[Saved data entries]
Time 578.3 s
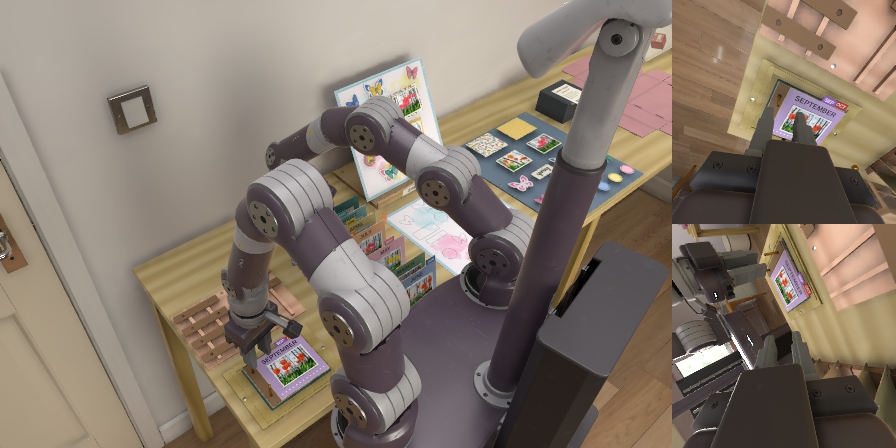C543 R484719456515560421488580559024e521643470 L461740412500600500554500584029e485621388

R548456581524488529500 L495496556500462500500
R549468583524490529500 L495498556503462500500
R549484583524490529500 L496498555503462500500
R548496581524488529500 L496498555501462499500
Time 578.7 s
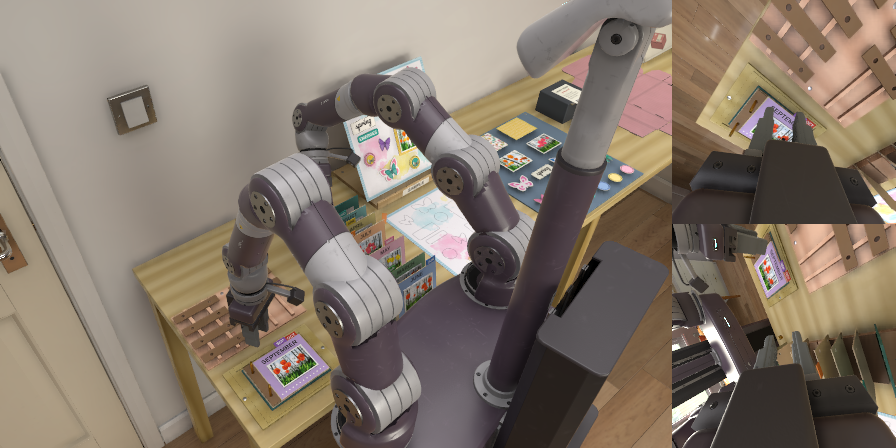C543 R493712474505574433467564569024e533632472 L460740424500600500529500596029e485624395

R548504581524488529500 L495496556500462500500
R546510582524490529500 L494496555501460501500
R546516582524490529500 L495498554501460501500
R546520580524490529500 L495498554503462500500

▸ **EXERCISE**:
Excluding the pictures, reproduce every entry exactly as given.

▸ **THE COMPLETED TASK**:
Time 578.3 s
C543 R484719456515560421488580559024e521643470 L461740412500600500554500584029e485621388

R548456581524488529500 L495496556500462500500
R549468583524490529500 L495498556503462500500
R549484583524490529500 L496498555503462500500
R548496581524488529500 L496498555501462499500
Time 578.7 s
C543 R493712474505574433467564569024e533632472 L460740424500600500529500596029e485624395

R548504581524488529500 L495496556500462500500
R546510582524490529500 L494496555501460501500
R546516582524490529500 L495498554501460501500
R546520580524490529500 L495498554503462500500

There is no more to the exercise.